For pioneering the area of topic modeling, which has had profound influence on machine learning foundations as well as industrial practice.

David Blei is a leader in the area of large data analysis through machine learning. One of his central contributions is the rigorous treatment of the area of topic modeling, wherein a large data set is mathematically decomposed into latent themes. His approach is based on hierarchical Bayesian models using hidden variables, together with efficient computational methods for estimating model parameters. This work has inspired the work of many others, resulting in new research programs, workshops, and graduate courses. Blei is especially well known for his leadership on the landmark paper (with Jordan and Ng) on Latent Dirichlet Allocation. This work has been cited thousands of times and is used in a range of applications including document summarization, indexing, genomics and image database analysis. It has had definitive impact in a number of web applications at companies ranging from startups to internet giants.

Press Release

An associate professor at Princeton University, David Blei has written extensively on topic modeling and his pursuit of new statistical tools for discovering and exploiting the hidden patterns that pervade modern, real-world data sets. He will join Columbia University in the fall of 2014 as a Professor of Statistics and Computer Science. He will also be a member of Columbia's Institute for Data Sciences and Engineering.
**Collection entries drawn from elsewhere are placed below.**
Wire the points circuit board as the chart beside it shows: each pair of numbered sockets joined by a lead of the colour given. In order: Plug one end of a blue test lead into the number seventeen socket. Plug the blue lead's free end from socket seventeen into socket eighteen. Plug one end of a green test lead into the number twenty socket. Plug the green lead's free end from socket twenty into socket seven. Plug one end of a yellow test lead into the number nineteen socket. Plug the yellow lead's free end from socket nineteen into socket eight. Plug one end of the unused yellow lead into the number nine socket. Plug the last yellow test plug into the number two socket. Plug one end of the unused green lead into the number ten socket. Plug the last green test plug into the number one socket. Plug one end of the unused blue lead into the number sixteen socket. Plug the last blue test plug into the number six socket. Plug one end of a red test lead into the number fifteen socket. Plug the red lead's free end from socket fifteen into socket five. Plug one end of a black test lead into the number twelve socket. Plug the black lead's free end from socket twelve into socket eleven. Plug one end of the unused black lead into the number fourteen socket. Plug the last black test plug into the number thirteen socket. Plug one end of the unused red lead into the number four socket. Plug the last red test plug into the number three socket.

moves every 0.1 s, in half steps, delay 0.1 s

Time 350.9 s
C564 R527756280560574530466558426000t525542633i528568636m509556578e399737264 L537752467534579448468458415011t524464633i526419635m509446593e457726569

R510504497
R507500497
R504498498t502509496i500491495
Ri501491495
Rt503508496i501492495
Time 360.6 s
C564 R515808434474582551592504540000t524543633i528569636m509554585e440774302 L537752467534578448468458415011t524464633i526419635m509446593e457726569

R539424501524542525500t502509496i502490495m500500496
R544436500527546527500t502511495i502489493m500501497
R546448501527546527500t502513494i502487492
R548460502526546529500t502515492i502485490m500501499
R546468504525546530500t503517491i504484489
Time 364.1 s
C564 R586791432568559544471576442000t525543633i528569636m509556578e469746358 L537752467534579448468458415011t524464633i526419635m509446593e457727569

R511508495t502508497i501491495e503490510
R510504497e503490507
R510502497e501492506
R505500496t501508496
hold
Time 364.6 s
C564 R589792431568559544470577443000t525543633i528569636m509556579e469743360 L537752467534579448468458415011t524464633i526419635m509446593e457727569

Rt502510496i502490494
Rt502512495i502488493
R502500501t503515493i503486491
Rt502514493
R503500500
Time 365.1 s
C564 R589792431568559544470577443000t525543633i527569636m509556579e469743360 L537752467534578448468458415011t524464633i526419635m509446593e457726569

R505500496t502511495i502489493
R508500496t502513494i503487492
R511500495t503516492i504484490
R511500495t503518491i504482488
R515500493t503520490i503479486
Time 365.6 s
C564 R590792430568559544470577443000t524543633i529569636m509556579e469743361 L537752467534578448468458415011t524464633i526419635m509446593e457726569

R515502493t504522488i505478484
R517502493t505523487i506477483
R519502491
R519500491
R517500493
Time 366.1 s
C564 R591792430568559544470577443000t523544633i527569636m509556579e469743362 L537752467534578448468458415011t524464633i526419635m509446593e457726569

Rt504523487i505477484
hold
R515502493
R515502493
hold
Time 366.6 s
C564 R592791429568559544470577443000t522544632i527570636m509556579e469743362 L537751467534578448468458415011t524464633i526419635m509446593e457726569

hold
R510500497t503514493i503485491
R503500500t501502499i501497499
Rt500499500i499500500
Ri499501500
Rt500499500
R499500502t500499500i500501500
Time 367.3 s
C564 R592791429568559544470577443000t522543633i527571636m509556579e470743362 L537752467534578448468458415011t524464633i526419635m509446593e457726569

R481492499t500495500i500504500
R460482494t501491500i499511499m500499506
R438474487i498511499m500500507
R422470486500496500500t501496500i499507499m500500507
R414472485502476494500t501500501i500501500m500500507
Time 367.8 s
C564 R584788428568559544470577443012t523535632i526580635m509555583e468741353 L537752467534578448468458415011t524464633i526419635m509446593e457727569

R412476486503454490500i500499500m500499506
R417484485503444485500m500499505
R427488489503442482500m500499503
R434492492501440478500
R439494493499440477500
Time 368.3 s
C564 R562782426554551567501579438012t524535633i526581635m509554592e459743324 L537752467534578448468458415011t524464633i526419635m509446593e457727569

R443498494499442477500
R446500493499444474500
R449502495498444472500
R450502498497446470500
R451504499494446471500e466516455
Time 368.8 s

Blei is a recipient of an NSF CAREER Award, an Alfred P. Sloan Fellowship, and the NSF Presidential Early Career Award for Scientists and Engineers. His recognitions also include the Office of Naval Research Young Investigator Award and the New York Academy of Sciences Blavatnik Award for Young Scientists. Blei earned a B.Sc. degree in Computer Science and Mathematics from Brown University, and a Ph.D. degree in Computer Science from the University of California, Berkeley.